This piece is written by Jonathan Roe Thrive’s CEO, and is the fifth in a series that shines a light on the Thrive Teacher Workload Charter. Along with our headteacher team, we have devised 11 statements that will help manage workload so that great teachers still have the energy to be great family members and great friends.
In April 2023 the DfE published the findings of the study Working Lives of Teachers (wave 1) (April 2023) reported that 53% of teachers said that they spent too much time on work to do with data. In February this year the DfE published Working Lives of Teachers (wave 2) (February 2024) and the proportion of teachers unhappy with the data element of their workload had risen to 56%. Meanwhile, Thrive teachers reported 19% (Summer 2022) and 22% (Summer 2023). So our teachers generally feel better about the workload that arises from data recording, input and analysis. Here’s my analysis!
The point of collecting all this data is evaluation
What we mean by recording, inputting and analysing is important. This came up in a recent union meeting discussing 1265 calculations. We agreed that recording and inputting were generally clerical jobs. Analysis meant generating graphs, charts, tables, trends, and was best carried out by the data management system (put those pocket calculators away, be they tangible or on-screen). We also agreed that sometimes teachers find it less of a workload burden if they input data themselves where their professional judgement is being used about a pupil’s attainment. This avoids them recording data in one place (i.e. inputting it) into a spreadsheet, or on apiece of paper, to then have someone else input it or upload it into our data management system. So by reducing the amount of time spent on the clerical and calculation end of things teachers can get on with the job of evaluating the data, finding out what went well, what didn’t, and what we are going to do differently next time.
Have as few data management systems as possible - ideally one
If we can find one data solution to many problems let’s do it. An example of this would be primary school colleagues using Arbor to record their termly summative assessment data. We do ask teachers to record and input the data (one grade per child per subject), but Arbor does the analysis leaving time for teachers to do the evaluation. Nesting data management inside the self same system for logging attendance and behaviour makes total sense and takes away the need to remember umpteen usernames and passwords. Smart analyses of attainment (absolute and predicted), alongside trends in behaviour and attendance makes coherent sense.

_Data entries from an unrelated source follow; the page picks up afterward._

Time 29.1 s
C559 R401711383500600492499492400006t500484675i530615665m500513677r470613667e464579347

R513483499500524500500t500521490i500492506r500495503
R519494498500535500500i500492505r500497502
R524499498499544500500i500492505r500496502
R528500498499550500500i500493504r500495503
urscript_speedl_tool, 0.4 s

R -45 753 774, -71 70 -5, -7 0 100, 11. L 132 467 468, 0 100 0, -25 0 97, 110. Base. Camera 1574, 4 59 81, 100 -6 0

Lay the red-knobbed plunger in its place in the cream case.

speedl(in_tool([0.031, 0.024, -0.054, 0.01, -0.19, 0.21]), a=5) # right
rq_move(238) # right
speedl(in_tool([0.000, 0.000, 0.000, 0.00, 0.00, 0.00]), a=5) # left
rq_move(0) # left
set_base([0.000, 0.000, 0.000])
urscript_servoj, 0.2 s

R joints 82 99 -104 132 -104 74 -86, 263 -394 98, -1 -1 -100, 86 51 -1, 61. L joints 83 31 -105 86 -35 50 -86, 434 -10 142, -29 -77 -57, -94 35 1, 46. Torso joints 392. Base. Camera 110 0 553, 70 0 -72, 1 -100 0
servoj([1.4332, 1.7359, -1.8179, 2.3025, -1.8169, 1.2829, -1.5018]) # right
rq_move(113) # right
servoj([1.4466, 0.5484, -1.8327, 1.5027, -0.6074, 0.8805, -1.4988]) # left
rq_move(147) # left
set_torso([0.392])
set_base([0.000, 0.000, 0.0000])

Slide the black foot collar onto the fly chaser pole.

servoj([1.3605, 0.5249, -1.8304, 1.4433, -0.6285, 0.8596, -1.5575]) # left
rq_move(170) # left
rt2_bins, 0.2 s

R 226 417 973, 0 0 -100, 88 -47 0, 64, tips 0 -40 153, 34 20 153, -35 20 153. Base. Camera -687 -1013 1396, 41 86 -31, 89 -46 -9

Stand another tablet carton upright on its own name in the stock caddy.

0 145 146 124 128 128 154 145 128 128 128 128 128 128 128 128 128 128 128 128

Beyond your MIS - have a great data manager armed with PowerBI
Arbor is our MIS, but it can only go so far. If we want to look at attendance over time, or attainment for pupils with SEND, or even the attainment of SEND pupils within a certain attendance banding, we are now relying on bespoke in house analysis via PowerBI driven by Arbor data. We’ve been doing this for almost a year now and the analysis is smarter and smarter as a result. Using PowerBI has been of incredible benefit from the point of view of leaders, attendance leads, admin staff and increasingly teachers.
Have 3 times a year data drops, and be aware of data rich year groups
If only the workload from data collection was consistent across all year groups, but it’s not, there are pinch points. Reception class teachers have the nightmare start in September followed by an, in my view, overly complex curriculum that generates a kind of data necessity. Then there are other moments where statutory data needs managing - phonics in Y1/2, Y6 and especially Y11 when mocks get involved. Having 1265 conversations with union colleagues gets interesting around this issue, but there is always a way through it, mainly through giving data management time in directed time.
Survey staff - listen, act and feed back
There is a staff survey happening right now across all staff. I am really hoping that the proportion of teachers responding to the data question shows that even fewer think there is too much of it. If that happens I’ll be delighted. But whether it does or it doesn’t, we will listen some more and seek new ways forward.
Summary:
Use one system that can deal with multiple disciplines wherever possible;
Data drop 3 times a year;
Ensure that teachers are focused on data evaluation.